STAT 548 PhD Qualifying Papers (2022 - 2023)

Sep 1, 2022 4 min read

Introduction

I am interested in almost all problems in computational biology and genomics. I expect a student to propose novel statistical approaches that can address challenges in data analysis and modelling of high-dimensional, large-volume biological problems. In many cases, I can provide relevant data sets and help students find collaborators to facilitate publications in a biological venue. Feel free to contact me (ypp@stat.ubc.ca).

An expected format for the report

You may organize your report including the following sections.

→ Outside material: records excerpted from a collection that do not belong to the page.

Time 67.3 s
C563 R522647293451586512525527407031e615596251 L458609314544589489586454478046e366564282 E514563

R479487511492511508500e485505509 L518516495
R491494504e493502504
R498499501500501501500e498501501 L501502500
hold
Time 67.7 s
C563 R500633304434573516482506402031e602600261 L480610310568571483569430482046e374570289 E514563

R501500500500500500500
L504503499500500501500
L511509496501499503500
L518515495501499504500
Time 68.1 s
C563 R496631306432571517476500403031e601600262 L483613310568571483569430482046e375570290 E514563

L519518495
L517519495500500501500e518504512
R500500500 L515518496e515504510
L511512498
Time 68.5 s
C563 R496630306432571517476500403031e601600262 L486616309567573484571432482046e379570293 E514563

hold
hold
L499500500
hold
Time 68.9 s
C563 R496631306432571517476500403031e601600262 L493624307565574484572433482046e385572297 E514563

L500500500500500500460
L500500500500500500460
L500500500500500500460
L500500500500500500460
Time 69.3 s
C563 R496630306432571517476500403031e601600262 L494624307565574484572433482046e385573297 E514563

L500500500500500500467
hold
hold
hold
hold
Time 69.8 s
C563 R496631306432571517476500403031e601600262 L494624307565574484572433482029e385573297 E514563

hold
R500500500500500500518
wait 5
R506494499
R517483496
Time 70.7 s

Problem definition (1 page): Extract mathematical/statistical problems from the paper and organize them. What are the input data? What is the expected output?
Significance (1-2 paragraphs): Why is this an interesting problem? What can be learned by studying this problem? Why is it exciting for you? Author contribution: How did the author(s) find the solution? What was a novel contribution beyond traditional approaches?
Limitations/challenges (1-2 paragraphs): What are the assumptions? Are they realistic? What are the technical limitations that the authors acknowledge or not?
Novel idea/methods (2 pages): Propose your idea and statistical methods. You could interpret the underlying problem in a different formulation. What are related problems/frameworks, but not adopted by the authors?
Results (1-2 pages): Include one figure that sketches your approaches. Show tables and figures that clearly demonstrate your methods.
Discussion (1 page): Briefly discuss what you have learned and what you would achieve if you were to develop this to a full paper. How would you validate your findings in independent studies, including wet-lab experiments?

Available Papers

Romano, Sesia, and Candes, Deep Knockoffs
- Category: variable selection, causal inference
- Idea: Implement the method using torch (R or Python) and test on synthetic data. Test a variety of scoring functions and benchmark for genetics applications. Real-world genetics data will be made available upon request.
Gu, Blaauw, and Welch, Variational Mixtures of ODEs for Inferring Cellular Gene Expression Dynamics
- Category: single-cell genomics, dynamics, variational inference
- Idea: The goal is to understand the method and implementation in detail in a broad context of likelihood-free inference methods. One can compare this paper with relevant methods based on variational inference, such as Ryder et al., Black-box variational inference for stochastic differential equations. Several review papers are available like this.
Zheng, Aragam, Ravikumar, and Xing, DAGs with NO TEARS: Continuous Optimization for Structure Learning TAKEN
- Category: combinatorial optimization, causal inference
- Idea: Implement the method using torch (R or Python) and test on synthetic data (e.g., linear Gaussian or generalize linear models). The current framework was primarily built on observational data. You are welcomed to extend the approach to a data set with multiple experimental conditions, so that the method can discover causal relationships implicated by the data-generating scheme.
Jung, Kasiviswanathan, Tian, Janzing, Bloebaum, and Bareinboim, On Measuring Causal Contributions via do-interventions
- Category: causal inference
- Idea: The paper takes a theoretical (axiomatic) approach to a causal inference problem. What are the differences between the do-Shapley and other conventional approaches? Several routes can be taken: (1) Understand the framework and methods; revisit the theorem and prove in your own language. (2) One can propose an efficient algorithm to handle a large number of variables in do-Shapely computations.
Hill, Bayesian Nonparametric Modeling for Causal Inference (2012); Louizos et al. Causal Effect Inference with Deep Latent-Variable Models (2017)
- Category: causal inference, Bayesian inference
- Idea: Using counterfactual data modelling/sampling, we can train a model that captures latent representation of confounding factors. Can we combine the idea of a counterfactual model with stochastic variational inference that consumes stochastically-generated minibatch data to update parameters in each epoch? If so, what is optimal sampling strategy to feed in counterfactual data to the inference engine?
Wang, Sarkar, Carbonetto, and Stephens, A simple new approach to variable selection in regression, with application to genetic fine mapping, 2020
- Reference site SuSiE
- Other related papers: Zhu and Stephens, Bayesian large-scale multiple regression with summary statistics from genome-wide association studies (2017). Zou, Carbonetto, Wang, and Stephens, Fine-mapping from summary data with the “Sum of Single Effects” model (2022)
- Category: statistical genetics, summary statistics-based inference.
- Idea: Multiple directions are possible. Extend the idea to summary statistics matrix with more than two columns. Show correspondence with existing polygenic risk prediction methods.